The area would be an interior space.  This would help preserve the play area.  In the space will be crazy craw spaces, walk ways and slides to link each area.  In the center would be a design that incorporates a ball pit or one of those bouncy room things.   So they would actually have their own town-like space.




Post:4 Part 2 Magazines?

I’m not really into magazines.  I barely watch television.  My head is always buried into my PERSONAL sketchbook or am writing some crazy adventure story.  Having said this, I have no idea on where to even start working for a magazine.

National Geographic:

National geographic I would say is the most interesting of them all as far me having to pick one.  I like drawing people and animals.  Also I like photography as well.  It being one of the most popular magazines of all time helps as well.  Who wouldn’t want to work for a magazine like that?  And I would get the chance to travel!


Time Magazine:

Time is another popular magazine.  It’s a little boring sometimes, but then again I’m not a big media fan.
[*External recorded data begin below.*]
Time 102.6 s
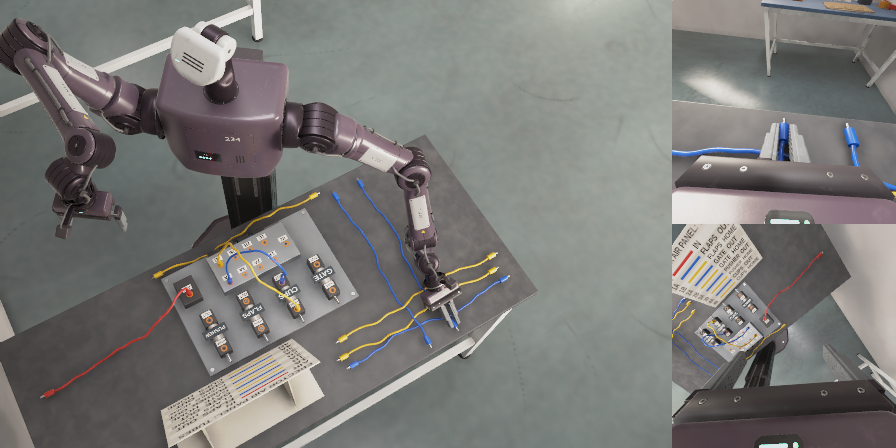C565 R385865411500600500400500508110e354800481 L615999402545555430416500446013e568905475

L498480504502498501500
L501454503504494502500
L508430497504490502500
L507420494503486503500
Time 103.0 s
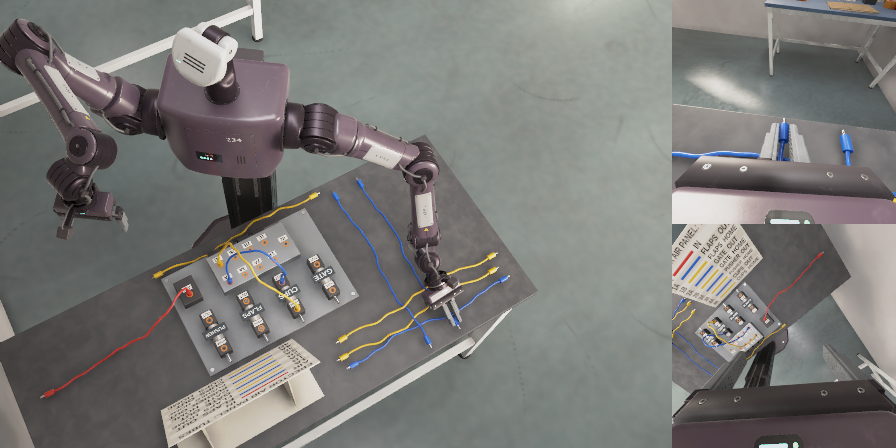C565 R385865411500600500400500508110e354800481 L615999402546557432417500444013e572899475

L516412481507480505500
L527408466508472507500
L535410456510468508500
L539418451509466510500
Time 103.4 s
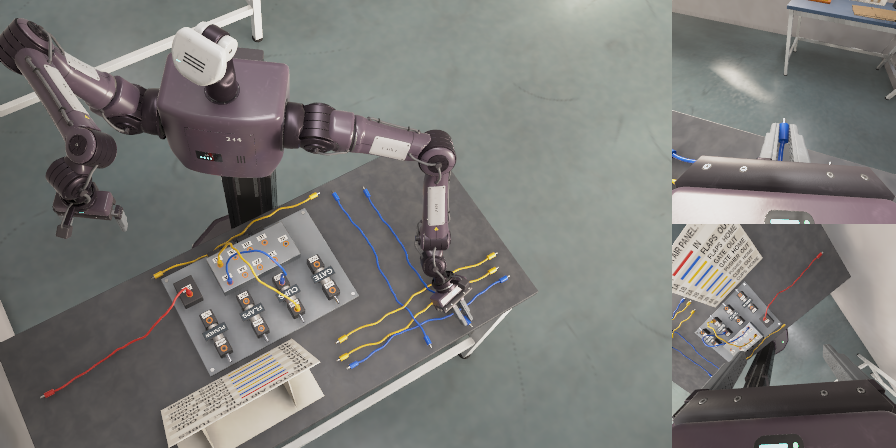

Still if you keep reading long enough there will be something interesting.  I’m not saying it’s a bad magazine; I have read some interesting issues.  So it depends on the topic of the month on whether I would pick it up. Like National Geographic, it has beautiful photography.  I have use a few issues for reference.


Game Informer:

It’s game magazine.  Why not?  In the gaming industry they are always looking for artists.  It doesn’t matter if it’s for an actual video game or cover, artists will be needed.


ESPN, The Magazine:

ESPN…..I have nothing.  It’s sports magazine so it’s kind or straight forward and to the point.  Usually on most issues it’s a star athlete.  But, photography is art as well and I did say I like photography as well.


Reader’s Digest:

I have read one of these magazines in years.  But it still as everything though, which is can be a good thing.  I would have options if i worked for this magazines.


Wizard Magazine:

I have several of these from when i was a kid.  It was my comic book substitute. For an illustrator this would be a possible dream job.  It has a monthly contest and it is interesting.  But this would be my second choice.
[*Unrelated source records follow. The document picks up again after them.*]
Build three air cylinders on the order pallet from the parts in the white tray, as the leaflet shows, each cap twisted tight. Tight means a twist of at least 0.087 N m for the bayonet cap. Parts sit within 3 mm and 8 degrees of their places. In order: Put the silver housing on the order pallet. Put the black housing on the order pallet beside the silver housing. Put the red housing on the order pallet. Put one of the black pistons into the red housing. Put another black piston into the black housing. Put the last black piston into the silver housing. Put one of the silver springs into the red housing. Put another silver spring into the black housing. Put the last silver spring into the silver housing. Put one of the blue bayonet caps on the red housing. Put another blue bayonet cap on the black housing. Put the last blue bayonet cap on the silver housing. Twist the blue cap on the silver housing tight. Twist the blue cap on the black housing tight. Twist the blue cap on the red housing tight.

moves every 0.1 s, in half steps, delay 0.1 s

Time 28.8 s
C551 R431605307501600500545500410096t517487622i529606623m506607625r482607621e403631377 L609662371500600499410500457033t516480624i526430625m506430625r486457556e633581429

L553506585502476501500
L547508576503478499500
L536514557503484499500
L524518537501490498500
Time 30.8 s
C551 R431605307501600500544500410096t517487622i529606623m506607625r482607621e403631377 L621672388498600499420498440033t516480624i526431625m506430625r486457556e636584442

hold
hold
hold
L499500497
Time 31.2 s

Again, another game magazine.


Playstation The Official Magazine(PSM):

And another game magazine.  They are all the same anyway.
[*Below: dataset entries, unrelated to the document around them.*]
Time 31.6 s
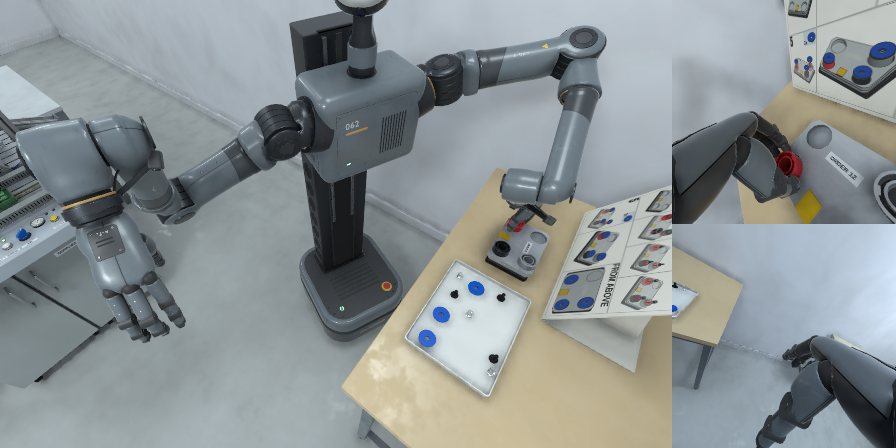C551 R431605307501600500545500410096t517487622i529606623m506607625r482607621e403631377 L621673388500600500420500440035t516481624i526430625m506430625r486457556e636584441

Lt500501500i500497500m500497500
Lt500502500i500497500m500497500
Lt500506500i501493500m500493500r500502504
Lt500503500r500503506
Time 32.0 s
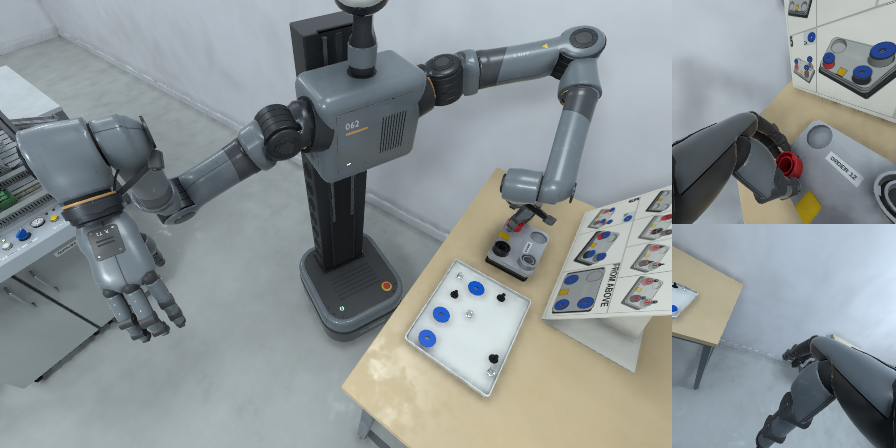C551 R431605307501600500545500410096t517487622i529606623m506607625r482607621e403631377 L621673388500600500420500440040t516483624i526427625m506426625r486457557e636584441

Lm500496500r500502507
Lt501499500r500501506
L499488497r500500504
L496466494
I love music.  This would be a dream job as well.  Meet new/favorite bands and get introduced to different types music.



I think this is still popular.  It has been in business for years now.  But like National Geographic I would love to be able to travel.  This magazines cover events around the world also.  And has lovely photography.  That’s what caught my eye the most.


I have no idea how to start a magazine.  But i would start by interviewing writers, artist, photographers and editors?  Put together a group to come up with a common interest. From there compile up everyone’s ideas.